De esta forma y a primera vista, el volumen parecería atravesado por el desencanto, el desarraigo, “la intuición de la derrota” (52), adoptando como único posible, el lugar del propio cuerpo. Estaríamos ante una escritura marcada por una tonalidad que aludiría a la permanente pérdida del sentido. Y en efecto, esta escritura confirma enunciados breves, secos, donde la vida se experimenta desde la fatuidad de su devenir. Sin embargo, la indiferencia, que expresa la desaparición del deseo, se resquebraja en su aparencialidad por medio de la emergencia del deseo mismo. Intentaré probar que no estamos en presencia de indiferencia alguna, sino frente al deseo, pensado como escritura y enfermedad, como crítica, resistencia y muerte.

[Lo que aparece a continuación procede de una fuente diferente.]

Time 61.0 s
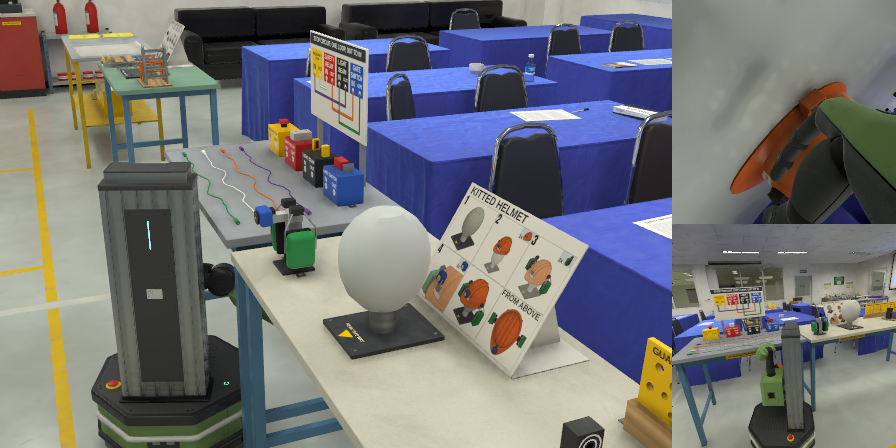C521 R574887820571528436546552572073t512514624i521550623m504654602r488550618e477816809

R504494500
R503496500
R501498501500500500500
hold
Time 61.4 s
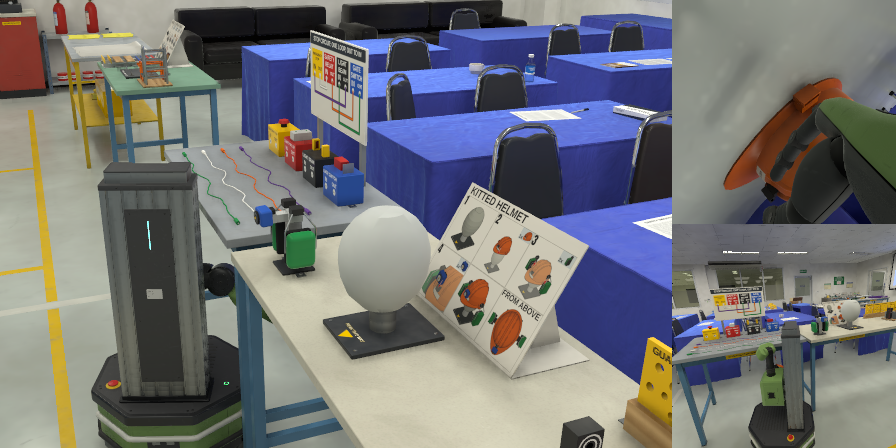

Así, para configurar a este sujeto deseante y al deseo que lo mueve se hace necesario pensar la sobrevivencia como la aceptación de las reglas del juego de la escritura, porque en esa aceptación el signo se llena de sentido. La escritura es,entonces, definida como la prótesis de la soledad que experimenta el sujeto lírico. El autor así afirma: “La indiferencia escribo” (16). La función de la letra es escribir sobre los matices de la indiferencia, construir una filosofía sobre la indiferencia, desde la precariedad de un sujeto que opera como agente y testigo de un texto aporético, en tanto acción afirmativa y negación en el mismo movimiento de la indiferencia.
La perspectiva filosófica ante la que nos desplazamos, explora escenas, construye cuadros, configura atmósferas inscritas en un dolor aletargado, embozado en una resignación mentirosa. Digo resignación mentirosa como podría decir resignación enmascarada. Porque la resignación nos oculta el deseo. En primer lugar el deseo de escribir, donde encaja la materialidad del defecto en recorridos urbanos, recorridos domésticos. Porque en Orellana hay una pulsión de defecto, de mancha, de suciedad que pretende camuflarse en los tópicos de la poesía convencional, pero que progresivamente va intensificando su cometido. Así, los tópicos literarios recurrentes como la muerte, la soledad, el rechazo a la figura del maestro y, por supuesto, la indiferencia misma, van siendo intervenidos por la idea de la mancha y por el afán de construir un testimonio de vida.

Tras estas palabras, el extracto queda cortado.